According to Addie Ladner of Walter Magazine, the chalkboard menu display is changed daily "based on what the tides bring in". Various fish have included amberjack, black drum, bluefish, butterfish, catfish, croakers, dogfish, flounder, herring, hogfish, king mackerel, mackerel, mullet, red drum, red snapper, ribbonfish, sheepshead, snowy grouper, spadefish, spot, striped bass, swordfish, tilefish, triggerfish, grey and speckled trout, tuna, white perch, and whiting. Shellfish have included bay scallops, blue crab, clams, oysters, shrimp, and soft-shell crab.

The oyster sandwich has fried oysters and cabbage fennel coleslaw on bread toasted in seafood butter. Oysters have also been paired with a dipping sauce which includes ketchup, mayonnaise, mustard, hot sauce, vinegar, salt, and pepper. The menu has included "Hush-Honeys", or fried cornmeal fritters described as "half hushpuppy, half zeppole (a fried Italian dessert), drizzled with spices and honey". Rolls, house-made chips with fried onions and green bell peppers, and various sides have also been served. The "good" tea is sweetened with simple syrup and has crushed ice.

==History==
Inspired by the hawker stalls and street food of Singapore, Moore opened the original 205-square-foot restaurant in October 2012, in a former hot dog stand on North Mangum Street in Durham's Old Five Points neighborhood. He expanded the business with a food truck in 2014. As of 2015, Moore used chard, cucumbers, kale, potatoes, scallions, and tomatoes from the nearby urban garden Sweet Beet City Farm.

Moore opened a second 2,200-square-foot brick and mortar restaurant on Durham-Chapel Hill Boulevard in 2017. During the COVID-19 pandemic, he supported the use of face masks by patrons, and shared a message on social media criticizing those who refused to do so. Moore and SSJ received a $25,000 prize from Discover's Eat It Forward campaign, which celebrates and supports Black-owned businesses, in August 2020.

The Old Five Points restaurant closed on August 22, 2021, when the ten-year lease expired.

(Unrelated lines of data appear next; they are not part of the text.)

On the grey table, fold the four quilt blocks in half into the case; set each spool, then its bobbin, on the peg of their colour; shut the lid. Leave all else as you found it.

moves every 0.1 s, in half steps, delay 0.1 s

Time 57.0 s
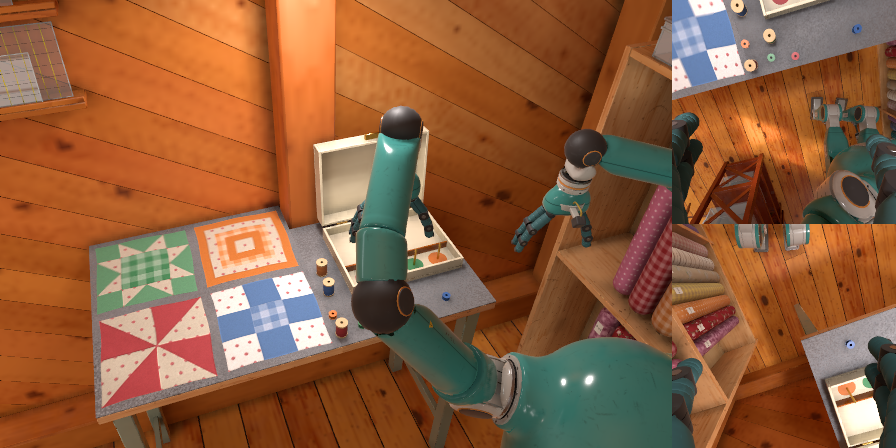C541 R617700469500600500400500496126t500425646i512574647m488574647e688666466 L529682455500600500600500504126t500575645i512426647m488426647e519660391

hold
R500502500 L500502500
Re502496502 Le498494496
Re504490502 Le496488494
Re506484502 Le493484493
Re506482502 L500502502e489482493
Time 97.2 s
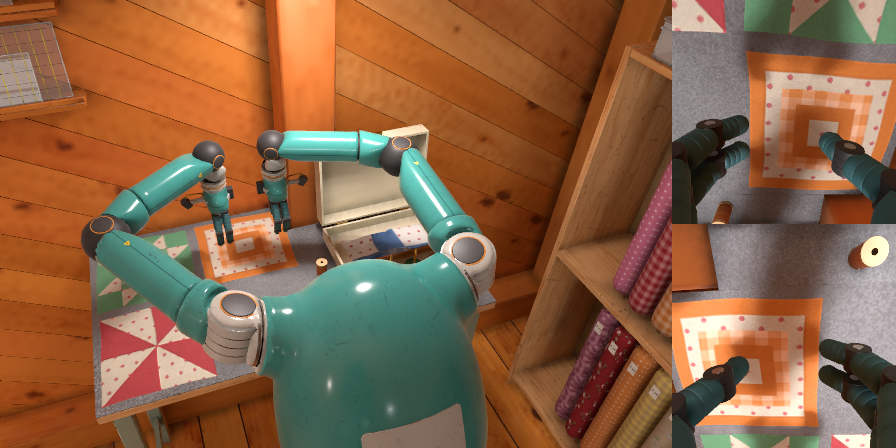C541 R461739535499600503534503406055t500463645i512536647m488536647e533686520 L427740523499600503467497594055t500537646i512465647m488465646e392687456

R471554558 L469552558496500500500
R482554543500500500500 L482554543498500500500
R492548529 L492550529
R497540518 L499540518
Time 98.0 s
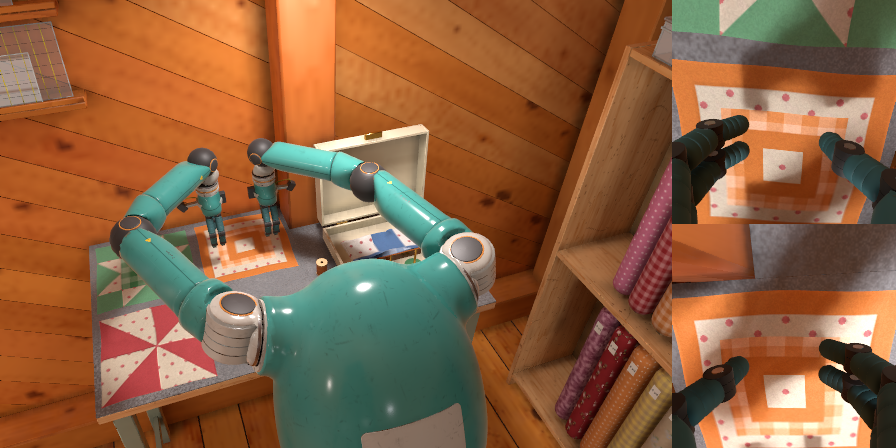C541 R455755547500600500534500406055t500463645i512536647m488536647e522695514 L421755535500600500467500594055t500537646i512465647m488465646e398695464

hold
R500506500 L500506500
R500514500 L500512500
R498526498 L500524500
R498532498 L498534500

SSJ's five employees were all women, as of 2022.

SSJ has served special dishes to commemorate select holidays and observances. On Veterans Day in 2020, the restaurant offered a "military-inspired" seafood variant of chipped beef. For Thanksgiving, the original restaurant served crab grits and the second location hosted a lobster roll social. In 2022, SSJ celebrated Black History Month by offering new dishes each Wednesday during the month of February. The specials, which Moore said commemorated the annual observance as well as the Pan-African influence of the Atlantic slave trade, included fried catfish and spaghetti, bake and shark, Senegalese fish yassa, and Moqueca Baiana (Brazilian fish stew). The restaurant has also celebrated National Hispanic Heritage Month.

==Reception==
SSJ was named "Best New Restaurant" by The News & Observer. Jill Warren Lucas of Our State wrote, "it's not the press or even the word of mouth that keeps people coming back. The draw is simple: It's the taste and aroma of perfectly cooked, imaginatively seasoned, impeccably fresh fish." In 2013, Saveur editors said SSJ "fulfills our wildest fantasies of what a takeout fish shack can be".

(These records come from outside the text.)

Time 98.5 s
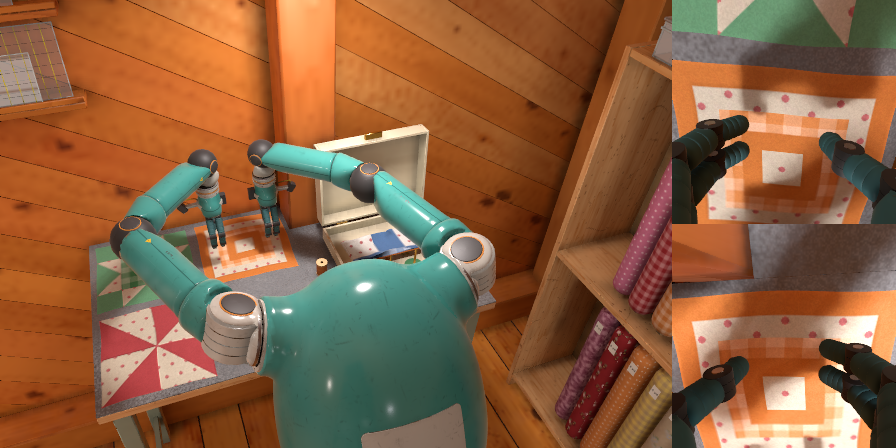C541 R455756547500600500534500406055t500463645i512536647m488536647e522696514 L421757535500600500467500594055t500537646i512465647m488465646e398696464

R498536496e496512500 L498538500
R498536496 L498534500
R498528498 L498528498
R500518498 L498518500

The restaurant was included in Southern Livings 2014 list of "The South's Best Cheap Eats under $10". Eater included SSJ in a 2017 list of "The South's 38 Essential Restaurants". In 2020, D.G. Martin of The Pilot described the Hush-Honeys "a little salty, a little spicy, and a little sweet" and wrote, "They're the perfect complement to the best seafood you're liable to find anywhere, let alone in the middle of the Tar Heel State."

Adrian Miller included SSJ in Southern Livings 2021 overview of "The South's Best Soul Food" and recommended the grouper bites. Sarah Edwards of Indy Week said the restaurant "has accrued a well-deserved following over the years, with politicians factoring chef Ricky Moore's fried fish into campaign stops". SSJ was named "Best Seafood Restaurant in the Triangle" by readers of Indy Week in 2019, 2020, 2021, and 2022. The restaurant earned Moore a James Beard Foundation Award in the Best Chef: Southeast category in 2022. The News & Observer named him Tar Heel of the Year, which recognizes North Carolina residents "who have made a lasting and significant impact", in 2022.